Nach § 529 Abs. 1 Nr. 1 Halbs. 2 ZPO ist das Berufungsgericht an die vom erstinstanzlichen Gericht festgestellten Tatsachen gebunden, soweit nicht konkrete Anhaltspunkte Zweifel an der Richtigkeit und Vollständigkeit der entscheidungserheblichen Feststellungen begründen und deshalb eine erneute Feststellung gebieten. Konkrete Anhaltspunkte, welche hiernach die Bindung des Berufungsgerichts an die vorinstanzlichen Feststellungen entfallen lassen, können sich insbesondere aus Verfahrensfehlern ergeben, die dem Eingangsgericht bei der Feststellung des Sachverhalts unterlaufen sind. Ein solcher Verfahrensfehler liegt namentlich vor, wenn die Beweiswürdigung in dem erstinstanzlichen Urteil den Anforderungen nicht genügt, die von der Rechtsprechung zu § 286 Abs. 1 ZPO entwickelt worden sind. Dies ist der Fall, wenn die Beweiswürdigung unvollständig oder in sich widersprüchlich ist, oder wenn sie gegen Denkgesetze oder Erfahrungssätze verstößt (BGHZ 158, 269, Juris Rn 8f). Zweifel an der Richtigkeit und Vollständigkeit der entscheidungserheblichen Feststellungen können sich auch aus der Möglichkeit unterschiedlicher Wertung ergeben, insbesondere daraus, dass das Berufungsgericht das Ergebnis einer erstinstanzlichen Beweisaufnahme anders würdigt als das Gericht der Vorinstanz.
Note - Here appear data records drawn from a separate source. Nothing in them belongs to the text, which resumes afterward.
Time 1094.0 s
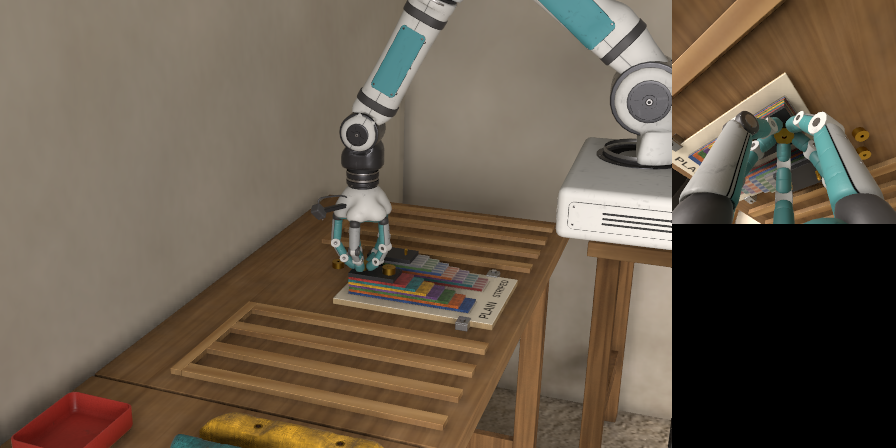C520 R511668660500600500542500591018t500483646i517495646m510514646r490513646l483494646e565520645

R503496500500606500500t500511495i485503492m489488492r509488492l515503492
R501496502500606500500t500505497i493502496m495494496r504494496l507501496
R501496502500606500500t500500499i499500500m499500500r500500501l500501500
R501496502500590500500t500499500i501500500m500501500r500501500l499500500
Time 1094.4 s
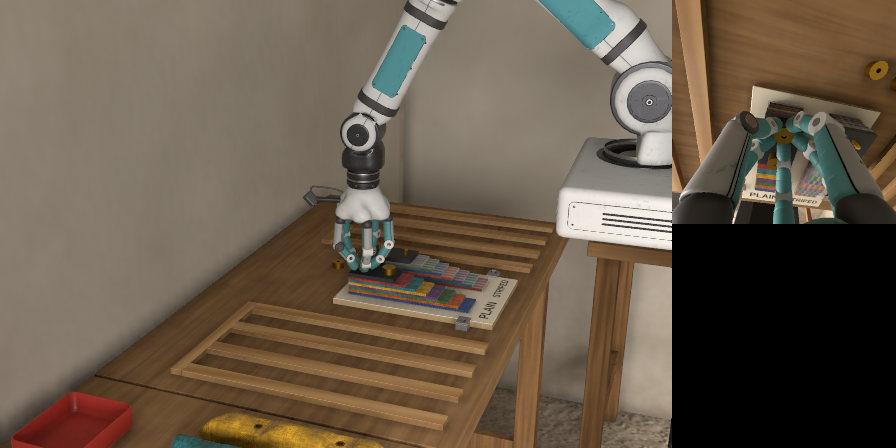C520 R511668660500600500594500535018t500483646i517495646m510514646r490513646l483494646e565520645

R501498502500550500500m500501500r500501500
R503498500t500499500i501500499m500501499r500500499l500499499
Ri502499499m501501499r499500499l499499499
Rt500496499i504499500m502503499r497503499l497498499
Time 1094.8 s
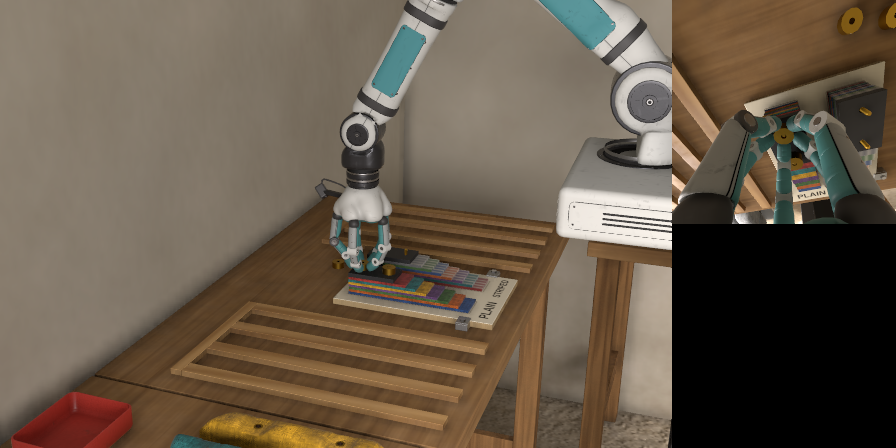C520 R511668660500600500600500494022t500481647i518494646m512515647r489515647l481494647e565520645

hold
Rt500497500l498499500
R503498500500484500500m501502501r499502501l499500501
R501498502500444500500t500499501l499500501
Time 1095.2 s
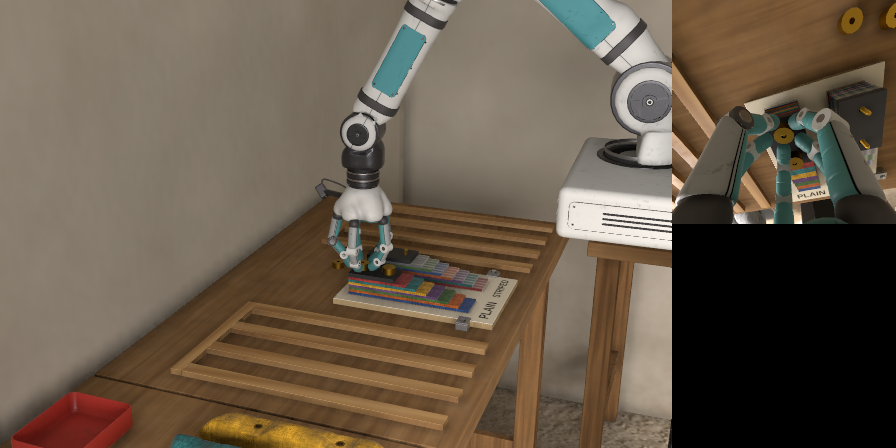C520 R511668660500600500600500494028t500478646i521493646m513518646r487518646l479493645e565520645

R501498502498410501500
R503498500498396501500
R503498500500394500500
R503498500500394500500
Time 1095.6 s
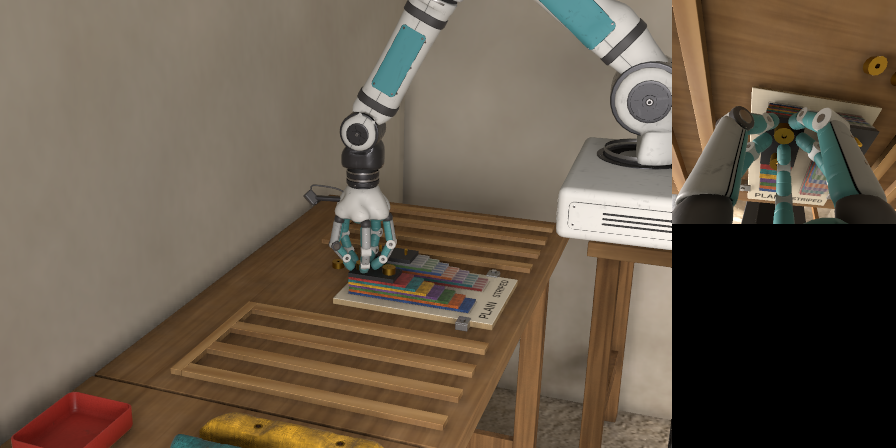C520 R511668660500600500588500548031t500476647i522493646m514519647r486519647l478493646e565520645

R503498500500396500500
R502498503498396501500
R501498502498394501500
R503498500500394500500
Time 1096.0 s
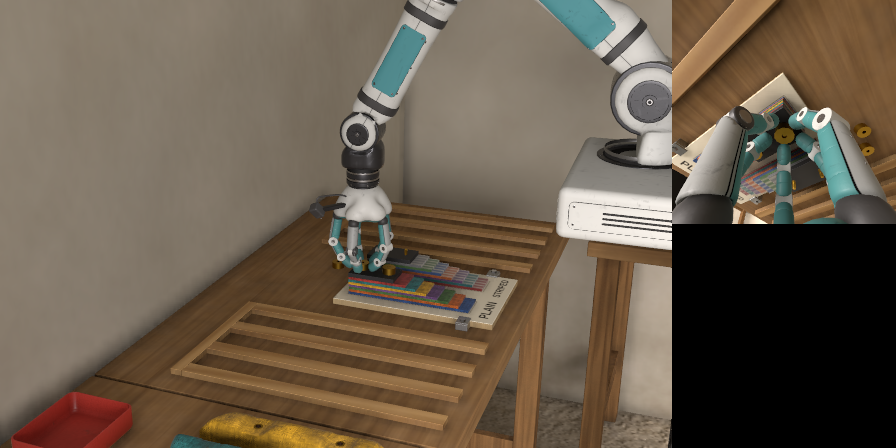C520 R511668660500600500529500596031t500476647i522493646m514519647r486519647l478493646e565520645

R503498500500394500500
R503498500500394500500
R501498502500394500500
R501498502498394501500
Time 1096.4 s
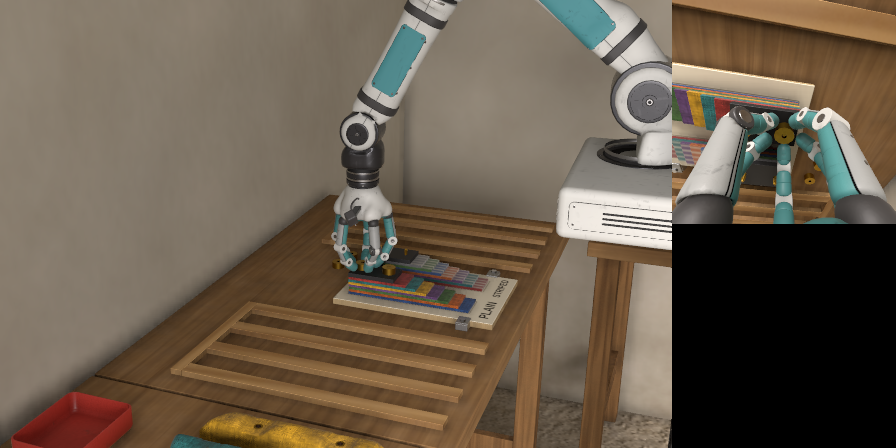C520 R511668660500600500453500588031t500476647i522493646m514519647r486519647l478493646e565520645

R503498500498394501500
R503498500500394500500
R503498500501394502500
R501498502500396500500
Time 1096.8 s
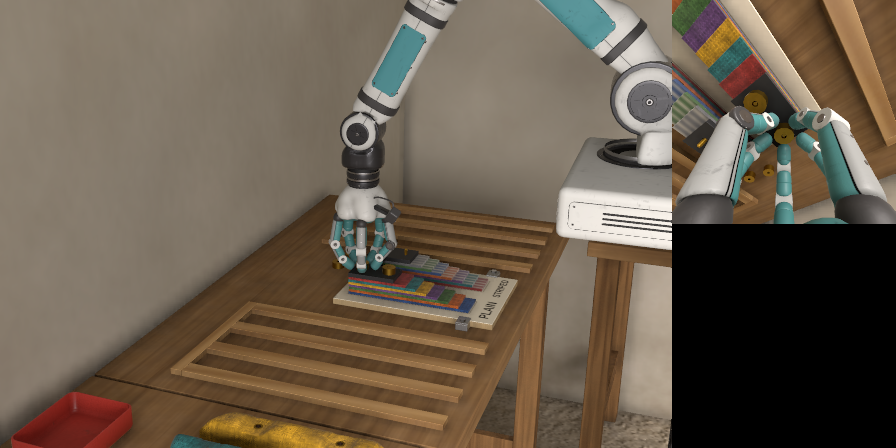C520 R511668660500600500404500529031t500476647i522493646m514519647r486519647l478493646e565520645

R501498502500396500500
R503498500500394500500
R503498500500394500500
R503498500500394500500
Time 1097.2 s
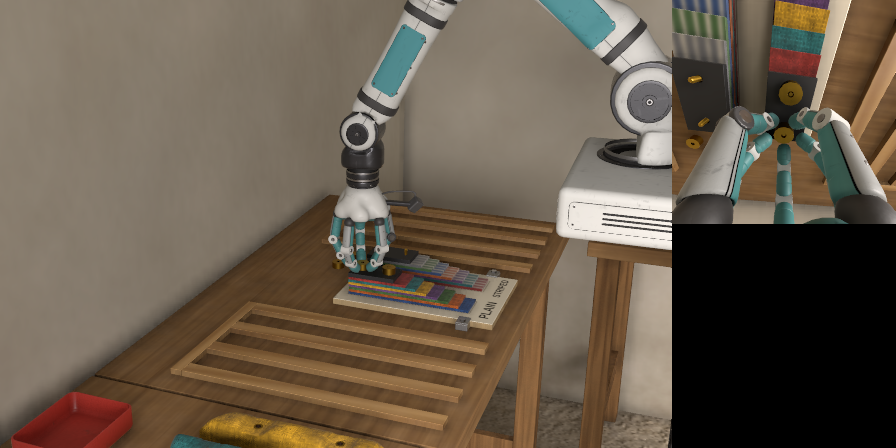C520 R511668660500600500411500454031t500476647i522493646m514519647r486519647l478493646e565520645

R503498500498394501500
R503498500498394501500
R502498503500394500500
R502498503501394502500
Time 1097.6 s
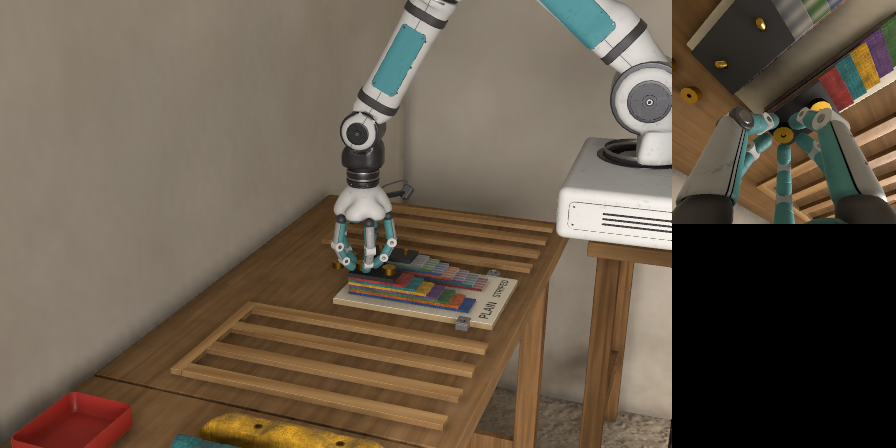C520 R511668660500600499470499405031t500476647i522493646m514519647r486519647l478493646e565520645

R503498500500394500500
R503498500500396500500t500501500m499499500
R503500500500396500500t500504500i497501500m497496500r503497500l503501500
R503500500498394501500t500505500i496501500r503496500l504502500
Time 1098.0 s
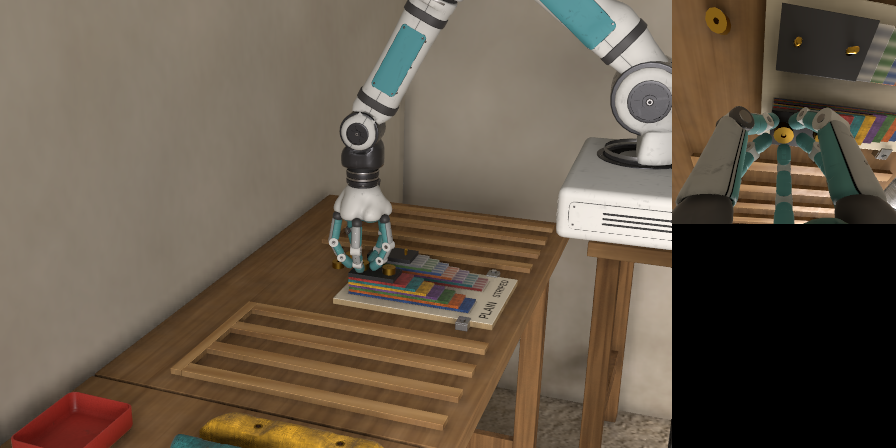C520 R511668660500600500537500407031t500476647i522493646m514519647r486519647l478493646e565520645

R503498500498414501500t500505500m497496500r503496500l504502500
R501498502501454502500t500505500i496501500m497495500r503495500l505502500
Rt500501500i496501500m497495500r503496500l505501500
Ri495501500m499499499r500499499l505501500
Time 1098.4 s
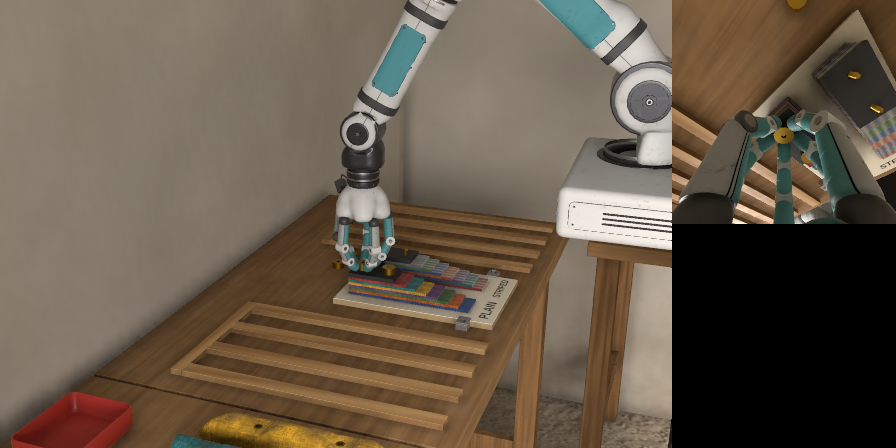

Wenn sich das Berufungsgericht von der Richtigkeit der erstinstanzlichen Beweiswürdigung nicht zu überzeugen vermag, so ist es an die erstinstanzliche Beweiswürdigung, die es aufgrund konkreter Anhaltspunkte nicht für richtig hält, nicht gebunden, sondern zu einer erneuten Tatsachenfeststellung berechtigt und verpflichtet (BGHZ 162, 313 Juris RN 7)

Als einziges unmittelbares Beweismittel hatte der Kläger seinen Vater, von dem er die Klagforderung abgetreten erhalten hatte, als Zeugen benannt. Diesen Zeugen hat das Landgericht gehört. Auf der Grundlage der Angaben dieses Zeugen konnte das Landgericht keine Überzeugung nach § 286 ZPO gewinnen, dass die Beklagte die 14.000,00 € weggenommen hätte.

Auch wenn die Entscheidungsgründe des angefochtenen Urteils eine ausreichende Beweiswürdigung der Angaben des Zeugen W. vermissen lassen, bestehen doch keine vernünftigen Zweifel an der Richtigkeit der Feststellung des Landgerichts. Die Angaben des Zeugen W. sind, soweit sie überprüfbar sind, mit erheblichen Unsicherheiten und Ungenauigkeiten behaftet.

...

3.

Danach ist es durchaus möglich, dass die Beklagte vom Zeugen W. 14.000,00 € in bar für einen Autokauf erhalten oder die Beklagte diesen Betrag eigenmächtig an sich genommen hat. Einen entsprechenden Nachweis hat der beweisbelastete Kläger jedoch nicht führen können, weshalb die Klage zu Recht abgewiesen wurde und die Berufung keine Aussicht auf Erfolg hat.